Maybe but seems like a tough one
 
yeah maybe not
the best I get is $$R^2\sin^2\alpha\ln R-\ln R+R^2\sin^2\alpha\ln \cos \alpha=1+\ln\cos\alpha$$
$\alpha$ being that angle thing
that looks about right dude
How the hell did penrose do this
he's a god damn genius
 
If we just pick $\chi = \pi / 4$ that's $$\frac{\pi}{4} \frac{\pi}{\pi/2} = \frac{\pi}{2}$$
$\cos$ is $0$, the exponential will be $-\infty$ so $0$ as well
I guess that checks out
 
proving it in the general case sounds tough
 
1:39 AM
I would be happy with a picture here
Because to really check that this is smooth...boy
you have to compute all the partial derivatives
ALL
 
I think it's basically supposed to be a bump function, except the real line is "bent"?
Well do we need smooth?
 
@Slereah exactly
@Slereah do you just want $C^1$?
 
We could just check continuity of the function and first derivatives
The theorem only says a timelike curve
Nothing about smoothness
 
So for continuity we just need to check that it actually connects the two segments
 
So I guess we need to check continuity, first derivatives, and that it's a timelike curve
 
1:42 AM
But it's not clear to me why that's actually true
 
yeah it's a bit tough
Let's try some partial fraction decomposition
$$\frac{\xi \pi}{\pi - 2 \xi} = -\frac{\pi}{2} + \frac{\pi^2}{2\pi - 4 \xi}$$
Hm
Does that help
 
uhhh what's that
 
In algebra, the partial fraction decomposition or partial fraction expansion of a rational function (that is, a fraction such that the numerator and the denominator are both polynomials) is the operation that consists in expressing the fraction as a sum of a polynomial (possibly zero) and one or several fractions with a simpler denominator. The importance of the partial fraction decomposition lies in the fact that it provides an algorithm for computing the antiderivative of a rational function. In symbols, one can use partial fraction expansion to change a rational fraction in the form ...
 
well, yeah
but what does that do here
 
nothing useful, I think
First I think I'm gonna plot both functions because I really want to be sure the ^-1 is correctly interpreted
 
1:54 AM
ok please do
i plotted it above
it looked right to me
Apparently for $R=1$, there's no solution of $\theta$ though
hmm, no
there are solutions
 
yeah neither plot seems to give the same values overall for $R = 1$
The hell was Penrose on about
Let's find his email
 
can you post the plot
 
www.wolframalpha.com/input/?i=plot+(cos(+(x+*+pi)+%2F+(pi+-+2*x)+),+exp(1%2F(+si‌​n%5E2(+(x+*+pi)+%2F+(pi+-+2*x)+)-1))+)+from+0+to+1.5
 
that's broken
you need to put it like this [link](...)
 
copy paste it
 
2:00 AM
what is this supposed to be?
 
Penrose has no email listed, but his university website has a contact form for him
 
also the plot breaks
lol a fucking contact form
 
@0celouvskyopoulo7 The plot of both sides at $R = 1$
 
well there's something wrong here
 
Ideally they should be equal for $\theta = \chi$
 
2:01 AM
Wolfram says the $R=1$ solution only has imaginary solutions
but my calculator seems to work just fine
 
Did you try with ^-1 meaning the inverse of the exponential?

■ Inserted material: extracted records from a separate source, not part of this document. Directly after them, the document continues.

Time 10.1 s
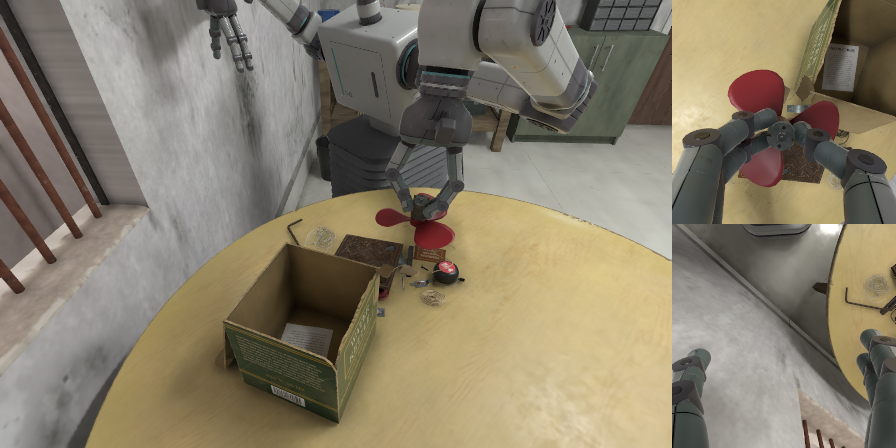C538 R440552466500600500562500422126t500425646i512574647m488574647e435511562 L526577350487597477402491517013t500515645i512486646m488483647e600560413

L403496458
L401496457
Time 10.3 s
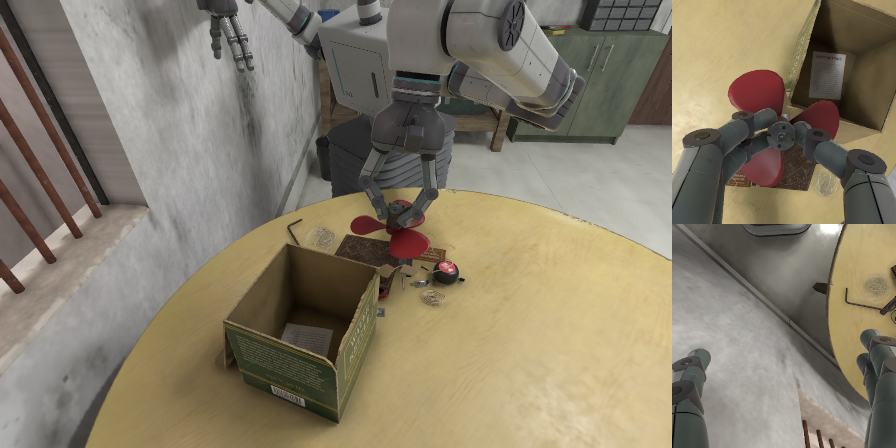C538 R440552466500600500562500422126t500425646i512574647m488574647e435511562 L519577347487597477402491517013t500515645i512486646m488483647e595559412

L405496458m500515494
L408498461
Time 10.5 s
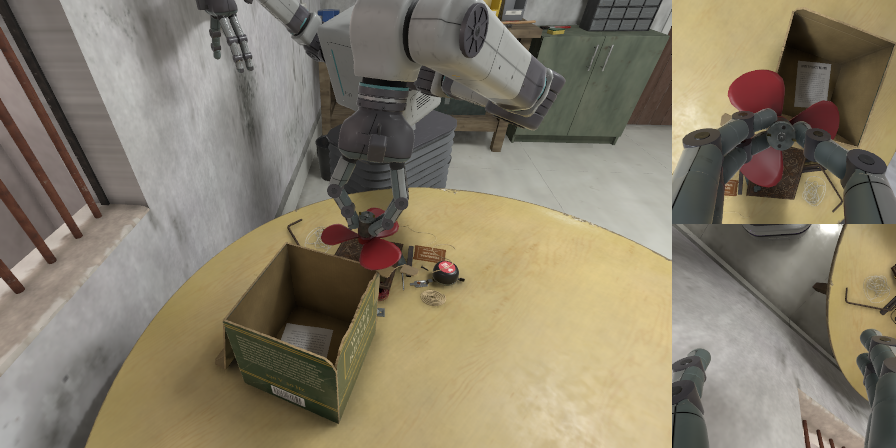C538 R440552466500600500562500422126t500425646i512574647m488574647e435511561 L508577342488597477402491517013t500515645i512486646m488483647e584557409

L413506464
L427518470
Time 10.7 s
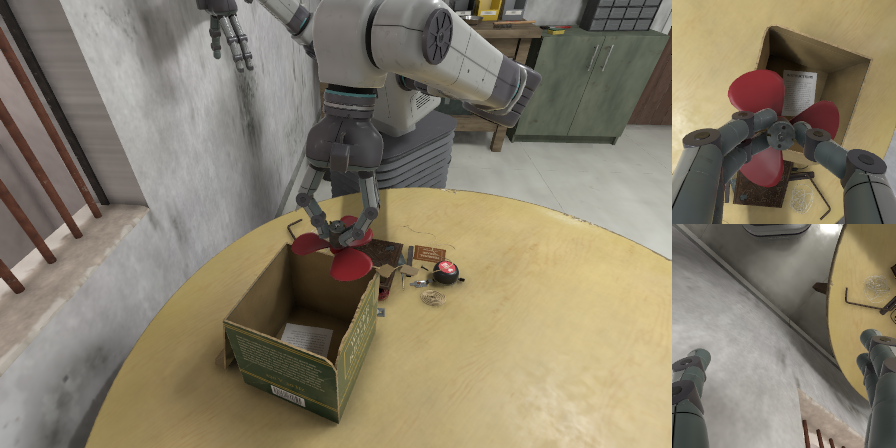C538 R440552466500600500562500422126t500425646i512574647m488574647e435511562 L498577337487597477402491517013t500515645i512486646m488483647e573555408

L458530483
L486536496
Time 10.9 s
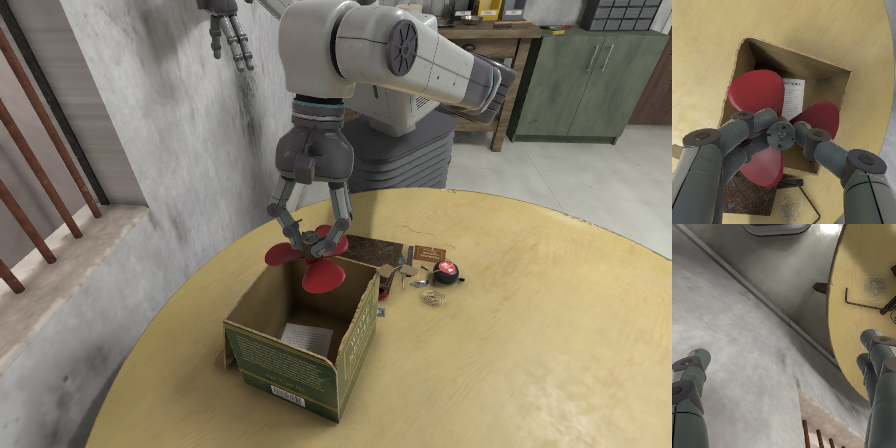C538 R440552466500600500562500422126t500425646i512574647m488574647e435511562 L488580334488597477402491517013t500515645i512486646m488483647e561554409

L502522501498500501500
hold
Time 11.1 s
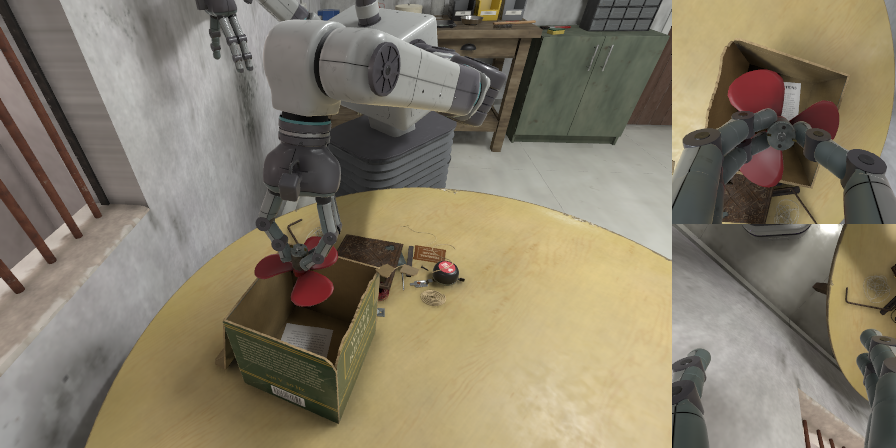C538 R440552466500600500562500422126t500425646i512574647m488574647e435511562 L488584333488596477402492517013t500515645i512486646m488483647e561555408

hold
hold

I tried with the plot it's still not working
 
so inverse of the exponential just flips the sign on the argument
I find it hard to believe that penrose would do that and not just flip the sign
 
well yeah, but who knows
I think I'll make a PSE post for this
 
No
Not yet
Fucking Timaeus will answer
Give me a week or so please
I will figure it out and write a full proof
 
alright
 
2:04 AM
@Kenshin construct for measuring
 
Worst case scenario, we can throw out that function and find another smoothing, perhaps
 
we can measure the height from any level
for a system @Kenshin
 
I think there's an abstract way via variational theory
And my aadvisor once wrote a proof
I never really read it
So, for $R=1$ we have $\cos\alpha=\exp[-\sec^2\alpha]$, agreed?

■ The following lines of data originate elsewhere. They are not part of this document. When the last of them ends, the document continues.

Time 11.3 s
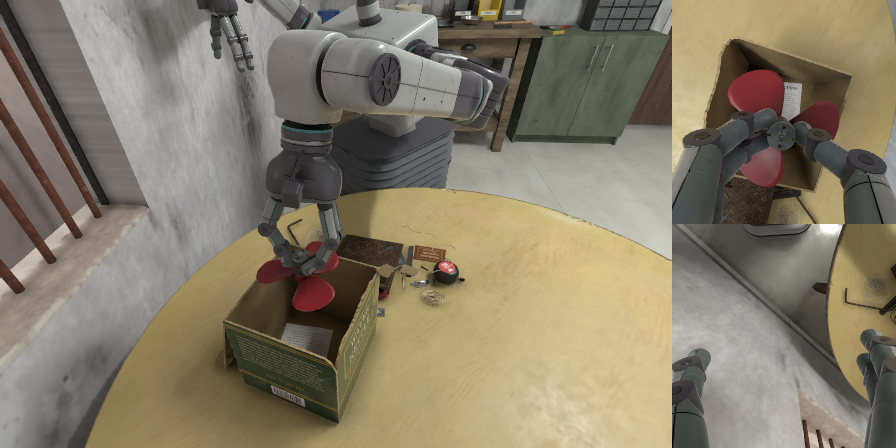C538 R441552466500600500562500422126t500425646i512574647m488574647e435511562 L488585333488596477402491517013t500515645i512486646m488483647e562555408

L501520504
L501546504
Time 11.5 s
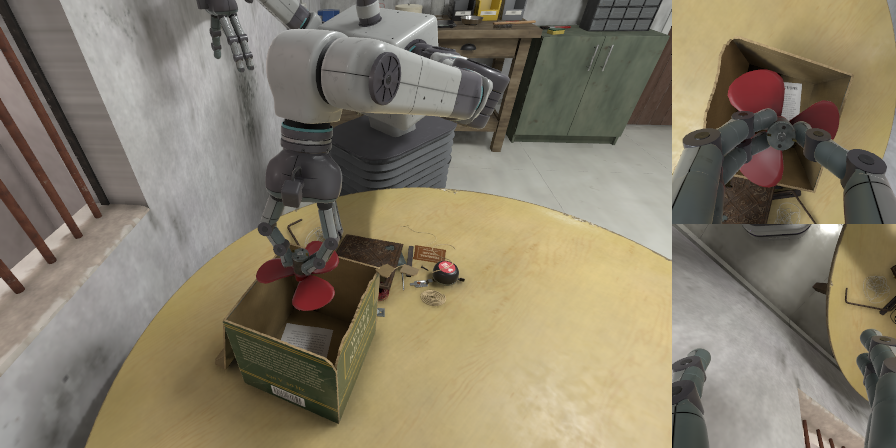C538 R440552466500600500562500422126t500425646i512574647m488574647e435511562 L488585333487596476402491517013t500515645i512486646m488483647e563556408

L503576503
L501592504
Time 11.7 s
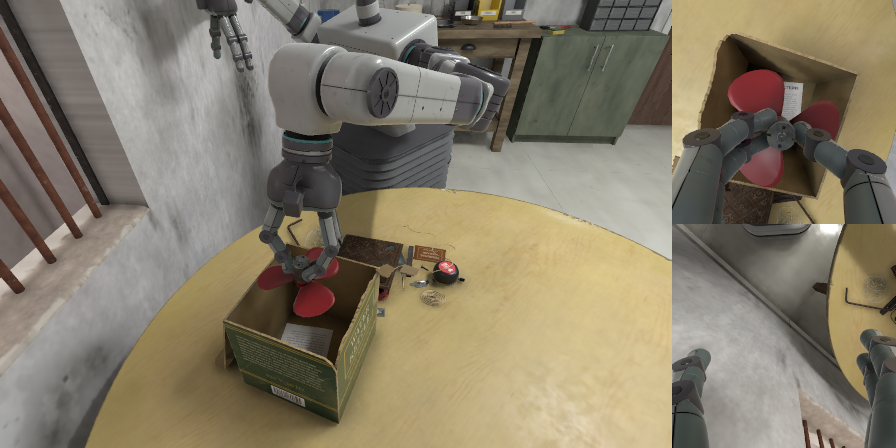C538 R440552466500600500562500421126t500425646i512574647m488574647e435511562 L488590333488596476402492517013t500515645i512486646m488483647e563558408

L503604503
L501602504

So that means $\alpha=\pm\pi/4$
 
yes
 
2:07 AM
because the left is $0$ and the right is $\exp [-\infty]$
So we have $$\theta\frac{\pi}{\pi-2\chi}=\frac{\pi}{4}$$
So $$\frac{\theta}{\pi-2\chi}=\frac{1}{4}$$
is that what you had?
 
Wait what
They are not required to both be $0$
$$\alpha = -\frac{\pi}{2} + \frac{\pi^2}{2\pi - 4 \chi}$$
That's obviously not gonna be always $0$
Unless $\chi = \pi / 4$
 
wait what do you think doesn't have to be zero
 
The left hand side
 
Oh I meant in $\cos\alpha=\exp(-\sec^2\alpha)$
the only way both sides can be equal is if they're both zero
so if $\alpha=\pi/4$
 
But that's not true though
Just take $\chi = 0$
 
Then $\cos \alpha = 1$
Well that's what it should be
 
@Slereah $\exp -1$ is not $1$...
 
But it's not what it is
Yes, most certainly
Did Penrose just fuck it up
 
so what are you on about
why is $\chi=0$ bad?
 
That $\alpha$ is only gonna be $\pi/4$ in one specific case
If $\chi = 0$ then $\alpha = 0$
 
2:13 AM
for what $R$
 
Any $R$
 
If $\chi=0$ then $\alpha=\theta$...
 
You mean $\alpha = \frac{\theta \pi}{\pi - 2\chi}$, right?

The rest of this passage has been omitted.